Serial Peripheral Interface - ISpillMyDrink/UEFI-Repair-Guide GitHub Wiki

The Serial Peripheral Interface (SPI) is a four-wire serial bus often used in embedded systems and the de facto standard for communication between a PC's chipset and the flash components that contain the firmware (on older devices flash components may be connected to the Low Pin Count bus instead). The SPI bus consists of the serial clock line (SCLK/SCK), the master output/slave input (MOSI), the master input/slave output (MISO), and the chip select line (SS/CS). To establish communication via the SPI protocol, the master device (of which there can be only one on any given bus, and for our purposes will always be either the chipset or an embedded controller) selects the slave device via the CS line and drives the SCLK at a frequency less or equal to the maximum frequency supported by the slave (in Intel systems that will typically be 20, 33, or 50Mhz depending on the configuration of the PCH). Each clock cycle the master sends 1 bit to the slave and the slave sends 1 bit to the master, so communication is full-duplex.

Typical configuration of the Flash Components in the Intel Flash Image Tool

Dual/Quad SPI

Dual SPI is an extension of the SPI protocol that adds the ability for the master to request responses both from the MISO line and the MOSI line via a command byte, effectively doubling the amount of data the master can receive per clock cycle. In this case the MOSI line becomes Serial I/O 0 (SIO0) and MISO becomes Serial I/O 1 (SIO1), where SIO0 carries the even bits and SIO1 the uneven bits of a response.
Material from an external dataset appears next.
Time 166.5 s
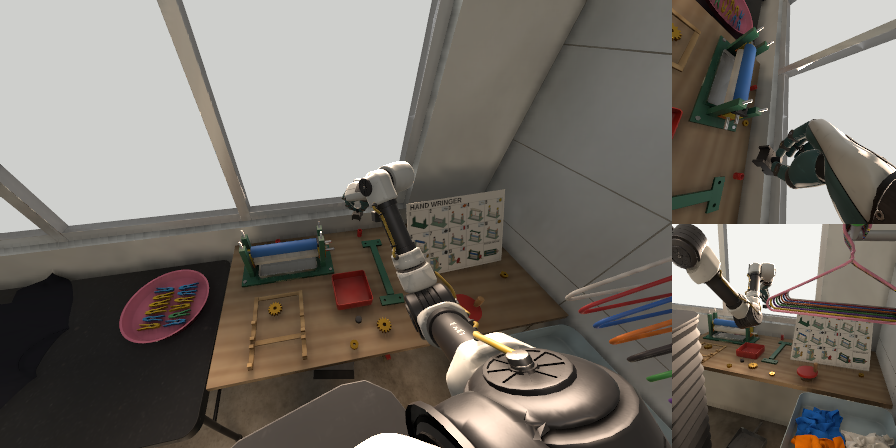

Quad SPI is an extension of the Dual SPI protocol that adds two new data lines SIO3 and SIO4, and sends 4 data bits per clock cycle.

Both of these extensions are popular for communication with flash components.

Multiple Slaves

On any given SPI bus there may be only one master but there can be as many slaves as needed as long as every slave has its own CS line, allowing the master to toggle on or off any given slave by pulling its CS line low or high respectively.

This is often used for chipset communication with multiple flash components, where the firmware is stored on multiple flash chips.